The following presents a simplified summary of the invention in order to provide a basic understanding of some example aspects of the invention. This summary is not an extensive overview of the invention. Moreover, this summary is not intended to identify critical elements of the invention nor delineate the scope of the invention. The sole purpose of the summary is to present some concepts of the invention in simplified form as a prelude to the more detailed description that is presented later.
In accordance with one aspect of the present invention, a food homogenizer comprises a base comprising a driving motor with a drive shaft. A homogenizer assembly is removably coupled to the base, comprising a homogenizing chamber, a rotational support disposed within the homogenizing chamber, and a shredder disposed within the homogenizing chamber and driven by the driving motor for rotational movement within the homogenizing chamber. The shredder is axially supported for rotation within the homogenizing chamber between the drive shaft and the rotational support.
In accordance with another aspect of the present invention, a food homogenizer comprises a base comprising a driving motor with a drive shaft. A homogenizer assembly is removably coupled to the base, comprising a homogenizing chamber and a shredder driven by the drive shaft for rotational movement within the homogenizing chamber. The shredder comprises a socket mechanically coupled to the drive shaft. An end cap is removably coupled to the homogenizing chamber to retain the shredder within the homogenizing chamber. A sealing element is configured to provide a fluid-tight seal between the base and the homogenizer assembly. The sealing element comprises a first sealing flange abutting and circumscribing the socket of the shredder to provide a generally continuous seal between the socket and the homogenizing chamber.
In accordance with another aspect of the present invention, a food homogenizer comprises a base and a homogenizer assembly removably coupled to the base. The homogenizer assembly comprises a homogenizing chamber, an inlet chute in fluid communication with the homogenizing chamber, an exit spout separate from the inlet chute and in fluid communication with the homogenizing chamber, and a twist-lock coupler to removably couple the homogenizer assembly to the base. The homogenizing chamber, inlet chute, exit spout, and twist-lock coupler are formed together as a monolithic structure.
In accordance with another aspect of the present invention, a food homogenizer comprises a base comprising a driving motor, a homogenizing chamber, and a shredder disposed within the homogenizing chamber and driven by the driving motor for rotational movement within the homogenizing chamber. The shredder comprises a conical body extending from a generally cylindrical base towards a vertex and comprises an upper conical surface. The shredder comprises a plurality of blades arranged radially outward from the upper conical surface, wherein each of the plurality of blades is arranged at an angle of approximately 45 degrees relative to the cylindrical base. In one example, the plurality of blades are generally equally spaced about the upper conical surface. In another example, the plurality of blades comprises six blades. In another example, the plurality of blades are removably coupled to the shredder. In another example, the plurality of blades are serrated. In another example, the upper conical surface comprises a depression disposed between an adjacent pair of the plurality of blades. In another example, the depression comprises a generally triangular geometry with gradually sloping sides. In another example, the upper conical surface comprises a plurality of linear slots extending at least partially between the generally cylindrical base and the vertex, and each of the plurality of linear slots being configured to receive one of the plurality of blades. In another example, the shredder further comprises a removable top that defines the vertex of the shredder, and removal of the top from the shredder providing access to an open end of each of the plurality of linear slots. In another example, the plurality of blades are molded into the shredder. In another example, the plurality of blades are formed together with the upper conical surface as a monolithic structure.
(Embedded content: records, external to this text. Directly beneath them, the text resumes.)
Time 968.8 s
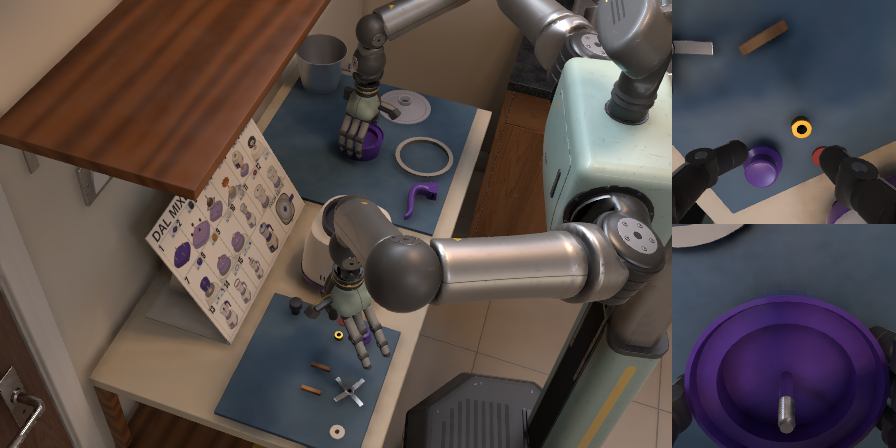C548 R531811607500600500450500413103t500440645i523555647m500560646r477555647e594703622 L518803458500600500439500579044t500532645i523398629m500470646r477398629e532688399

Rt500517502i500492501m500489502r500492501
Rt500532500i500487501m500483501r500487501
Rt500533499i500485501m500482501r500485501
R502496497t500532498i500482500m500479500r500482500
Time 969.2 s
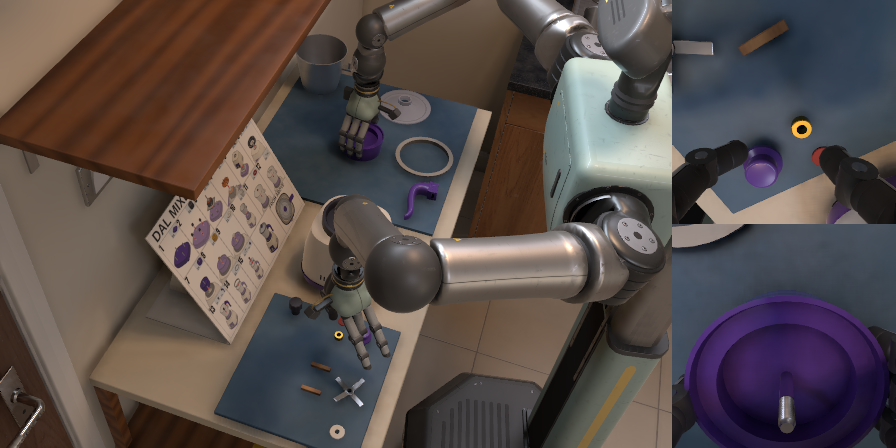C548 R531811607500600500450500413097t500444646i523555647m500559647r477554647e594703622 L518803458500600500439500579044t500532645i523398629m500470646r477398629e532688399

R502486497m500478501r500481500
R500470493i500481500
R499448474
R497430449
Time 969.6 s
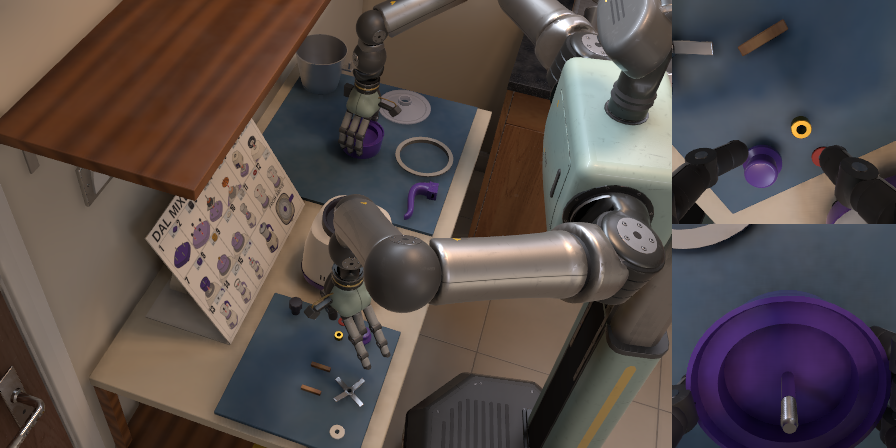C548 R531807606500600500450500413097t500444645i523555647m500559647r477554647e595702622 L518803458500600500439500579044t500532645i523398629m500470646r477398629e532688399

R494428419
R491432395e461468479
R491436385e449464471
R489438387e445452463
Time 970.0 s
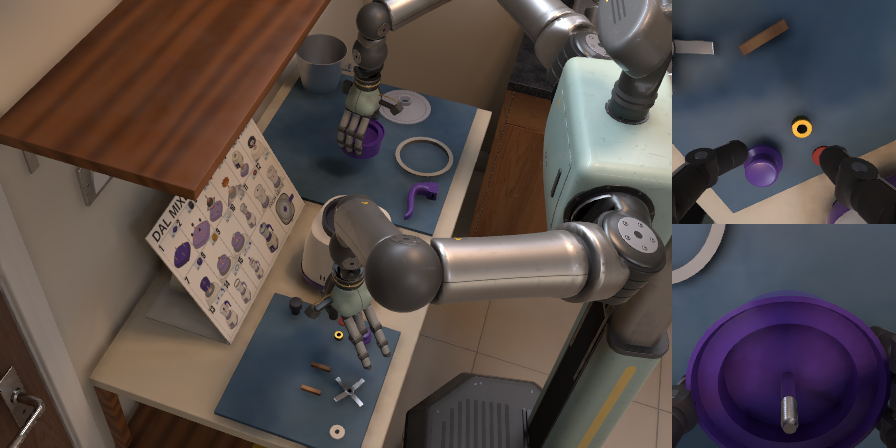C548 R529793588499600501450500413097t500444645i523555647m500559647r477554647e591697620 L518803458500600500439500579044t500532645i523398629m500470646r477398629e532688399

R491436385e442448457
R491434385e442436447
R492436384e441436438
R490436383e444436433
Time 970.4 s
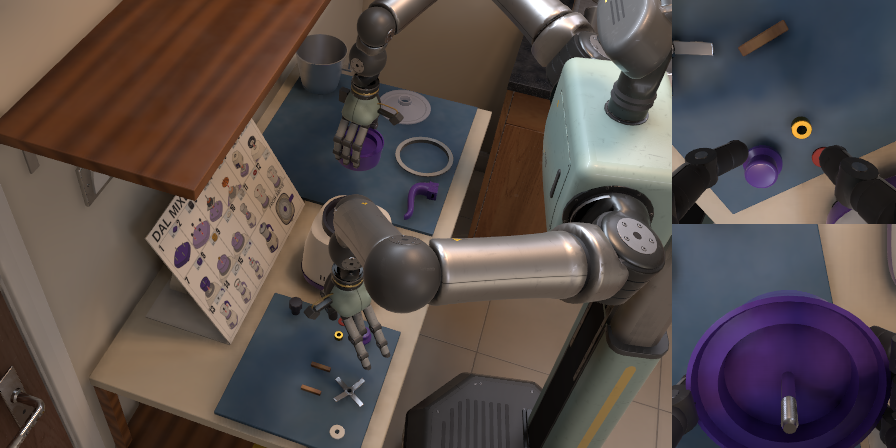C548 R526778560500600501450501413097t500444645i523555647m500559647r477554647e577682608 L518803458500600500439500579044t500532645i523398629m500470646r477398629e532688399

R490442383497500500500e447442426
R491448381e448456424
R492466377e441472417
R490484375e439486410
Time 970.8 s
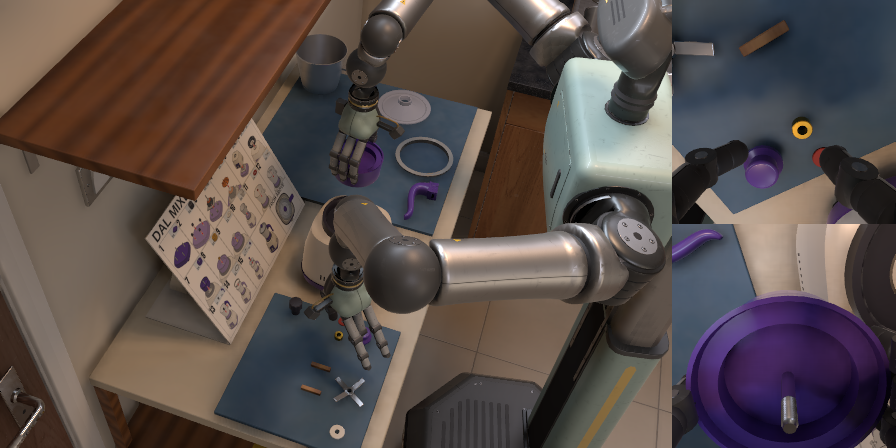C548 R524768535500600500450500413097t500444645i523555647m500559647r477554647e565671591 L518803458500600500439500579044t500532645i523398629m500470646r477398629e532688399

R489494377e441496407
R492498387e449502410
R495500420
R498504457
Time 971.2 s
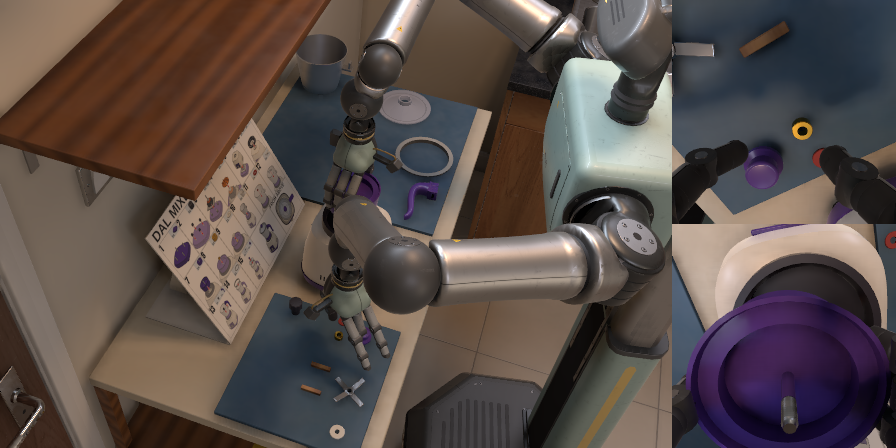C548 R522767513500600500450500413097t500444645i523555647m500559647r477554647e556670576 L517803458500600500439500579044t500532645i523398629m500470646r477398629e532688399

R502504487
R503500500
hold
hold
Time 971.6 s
In accordance with another aspect of the present invention, a food homogenizer comprises a base and a homogenizer assembly removably coupled to the base. The homogenizer comprises a homogenizing chamber comprising an inner surface, and an exit spout providing fluid communication between the homogenizing chamber and an outside environment. The exit spout comprises a non-symmetrical depression formed with the inner surface extending from a first portion having a generally gradual slope relative to the inner surface of the homogenizing chamber and towards a second portion having a generally abrupt slope defining an end face that is arranged at an angle greater than about 60 degrees relative to the inner surface of the homogenizing chamber. In one example, the end face is arranged generally perpendicular relative to the inner surface of the homogenizing chamber. In another example, the non-symmetrical depression provides an exit aperture with an increasing cross-sectional area having a maximum value adjacent the end face. In another example, the exit spout further comprises a guard extending across at least a portion of the exit aperture.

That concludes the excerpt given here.